En tiempos algunas personas expresaron su deseo de condenar a muerte a Dominin por su crimen. Pero Valentine jamás cedió a sus deseos. Quizá un rey bárbaro del mundo prehistórico hubiera hecho ejecutar a sus enemigos, pero ningún crimen, ni siquiera el intento de matar a un monarca, había merecido esa condena en Majipur. Además, el derrotado Dominin había caído en la locura: su cerebro quedó totalmente trastornado al saber que su padre, el supuesto Rey de los Sueños, era en realidad un impostor metamorfo.

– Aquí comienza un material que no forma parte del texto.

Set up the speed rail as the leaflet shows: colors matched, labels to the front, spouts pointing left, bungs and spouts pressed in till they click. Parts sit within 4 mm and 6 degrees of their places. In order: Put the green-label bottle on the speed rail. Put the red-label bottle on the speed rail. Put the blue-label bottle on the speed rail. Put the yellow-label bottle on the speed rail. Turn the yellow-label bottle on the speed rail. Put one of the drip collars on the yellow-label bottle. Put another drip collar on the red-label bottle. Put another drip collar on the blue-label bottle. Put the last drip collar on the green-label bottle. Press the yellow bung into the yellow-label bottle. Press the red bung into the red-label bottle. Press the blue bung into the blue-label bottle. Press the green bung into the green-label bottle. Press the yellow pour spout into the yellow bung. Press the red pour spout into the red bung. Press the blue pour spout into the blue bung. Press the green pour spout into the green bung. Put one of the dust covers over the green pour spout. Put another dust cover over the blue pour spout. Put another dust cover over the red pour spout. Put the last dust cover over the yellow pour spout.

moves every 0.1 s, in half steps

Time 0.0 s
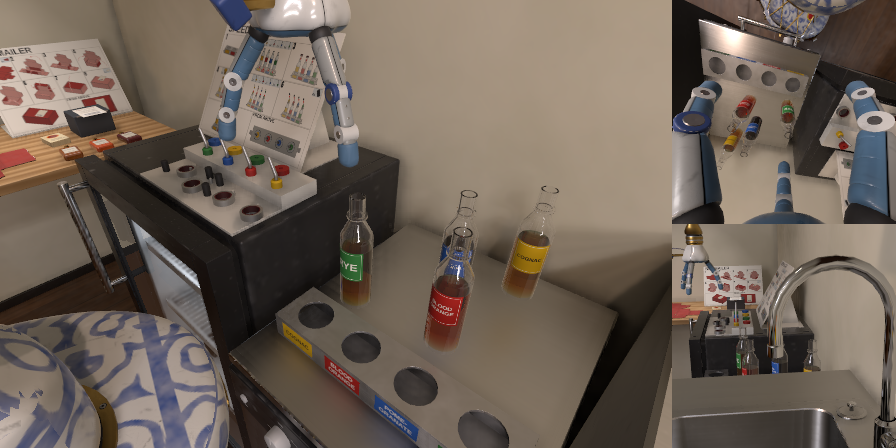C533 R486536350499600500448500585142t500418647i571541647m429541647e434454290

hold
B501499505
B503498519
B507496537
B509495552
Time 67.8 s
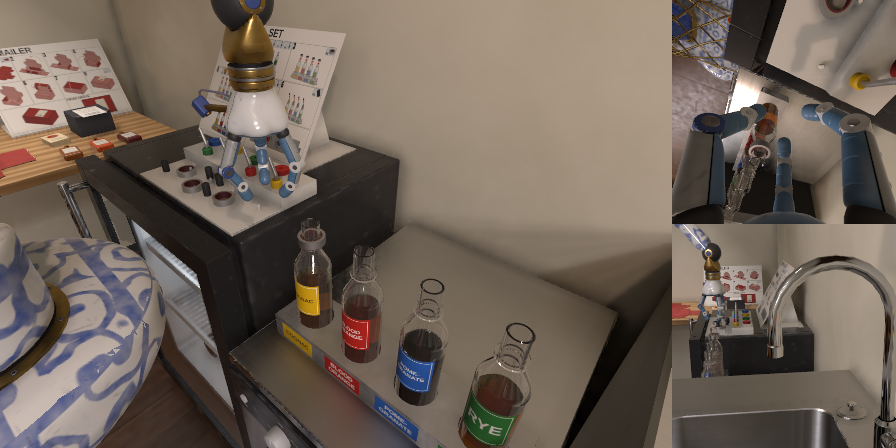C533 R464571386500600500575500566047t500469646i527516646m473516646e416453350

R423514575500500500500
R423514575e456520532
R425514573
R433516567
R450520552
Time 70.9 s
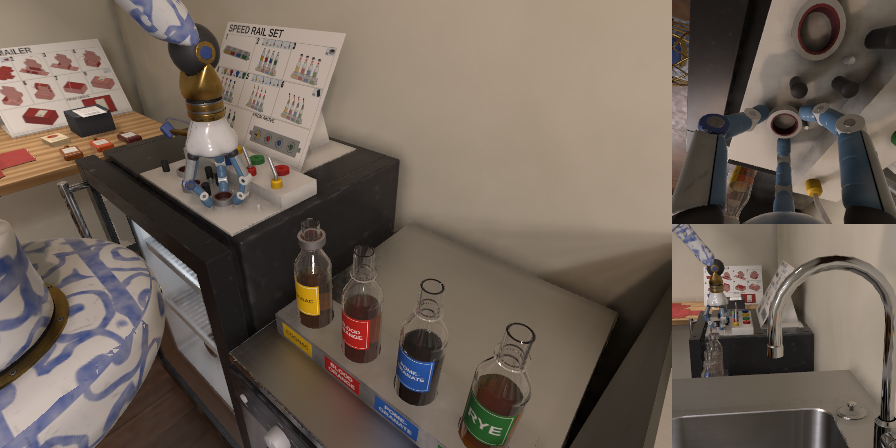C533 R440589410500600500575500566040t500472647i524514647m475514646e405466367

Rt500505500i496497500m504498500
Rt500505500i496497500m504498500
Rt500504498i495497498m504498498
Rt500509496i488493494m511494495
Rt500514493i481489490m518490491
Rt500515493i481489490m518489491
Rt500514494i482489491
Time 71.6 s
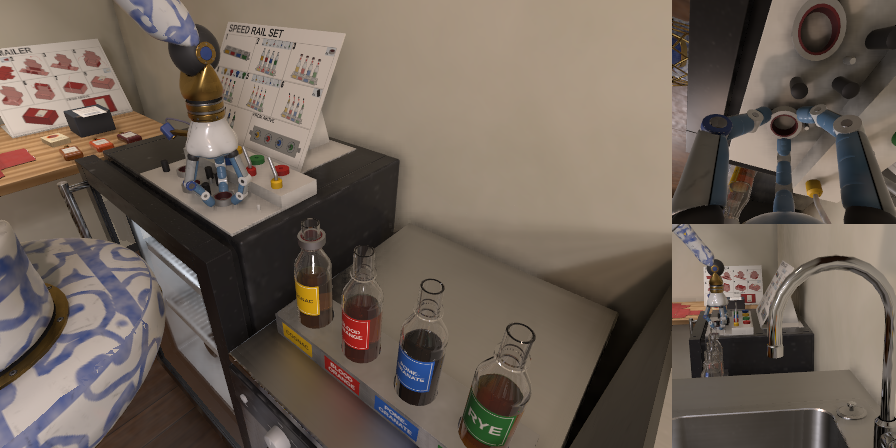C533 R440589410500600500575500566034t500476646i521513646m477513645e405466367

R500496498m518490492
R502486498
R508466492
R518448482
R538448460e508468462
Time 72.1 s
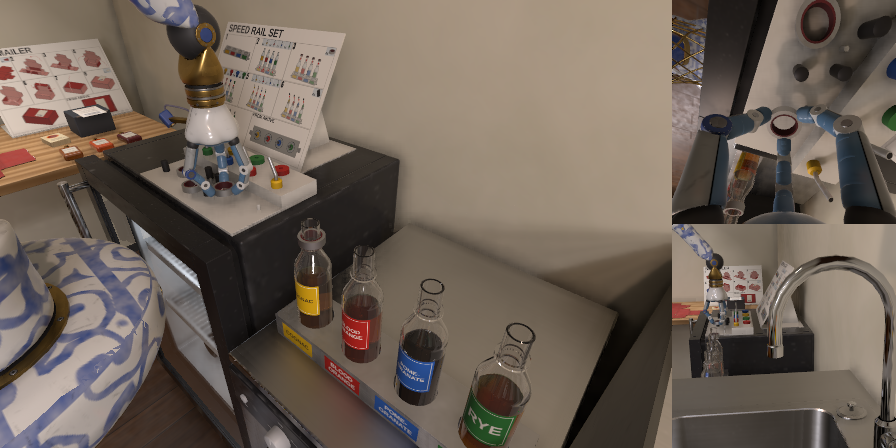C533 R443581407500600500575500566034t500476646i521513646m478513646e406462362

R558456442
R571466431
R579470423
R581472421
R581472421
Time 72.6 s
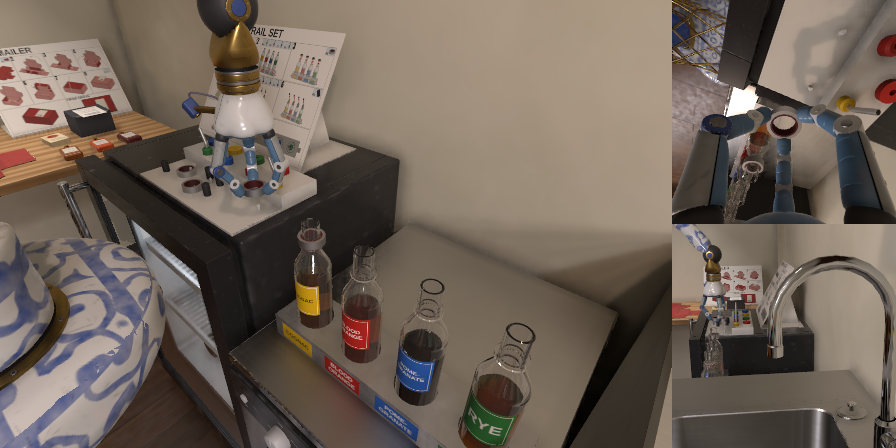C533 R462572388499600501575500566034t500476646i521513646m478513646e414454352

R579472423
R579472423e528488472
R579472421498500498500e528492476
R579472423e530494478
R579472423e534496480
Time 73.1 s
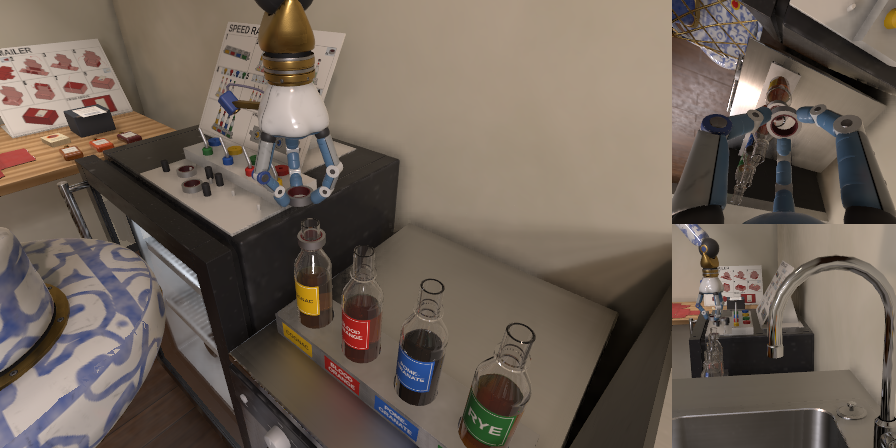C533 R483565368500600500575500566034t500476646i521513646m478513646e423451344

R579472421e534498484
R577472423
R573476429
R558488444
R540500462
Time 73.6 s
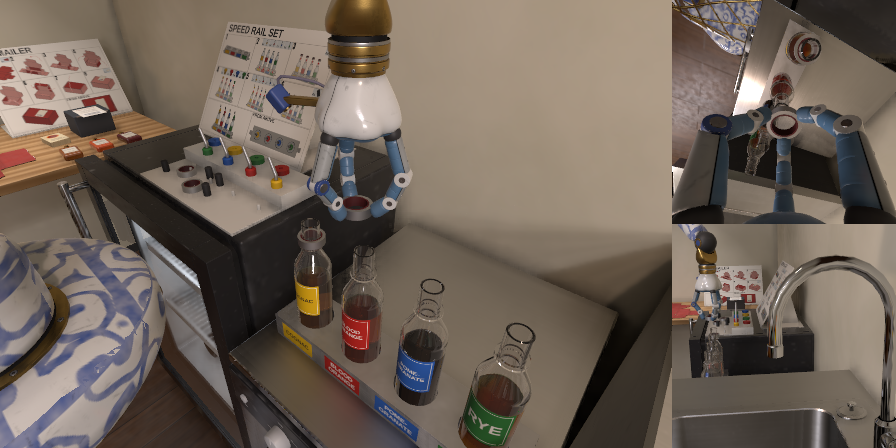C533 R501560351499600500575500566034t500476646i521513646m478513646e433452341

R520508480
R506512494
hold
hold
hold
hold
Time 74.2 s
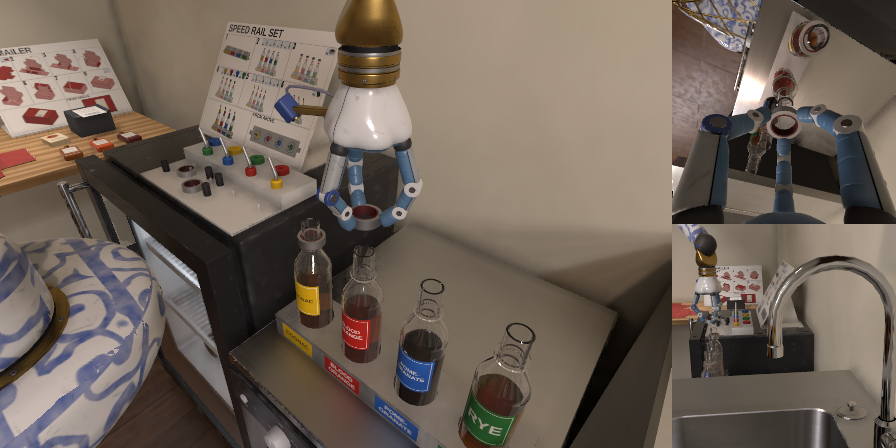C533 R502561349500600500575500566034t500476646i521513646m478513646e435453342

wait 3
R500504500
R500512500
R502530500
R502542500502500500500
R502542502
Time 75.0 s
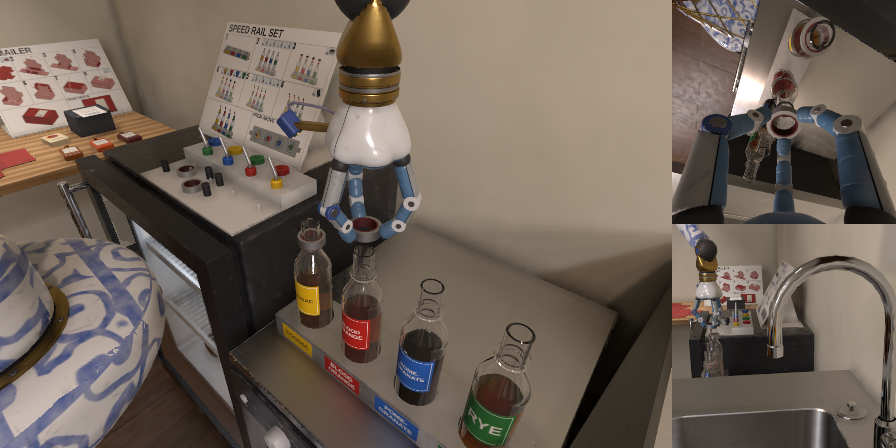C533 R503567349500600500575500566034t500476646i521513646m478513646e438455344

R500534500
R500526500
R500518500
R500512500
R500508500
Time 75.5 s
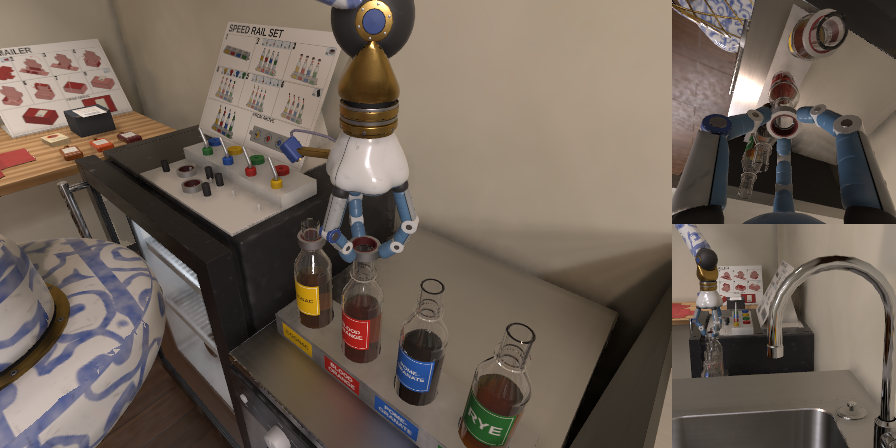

Habría sido absurdo imponer castigo a un ser tan arruinado. Valentine, nada más recuperar el trono, perdonó a Dominin y lo entregó a los emisarios familiares a fin de que pudiera regresar a Suvrael. El usurpador fue mejorando con el paso del tiempo y varios años más tarde solicitó autorización para personarse en el Castillo a fin de implorar el perdón de la Corona. «Ya tenéis mi perdón», le replicó Valentine. Pero Dominin se presentó a pesar de todo, se arrodilló con suma humildad y sinceridad ante la Corona en el transcurso de una jornada de audiencia en el salón del trono de Confalume y libró su espíritu del peso de la traición.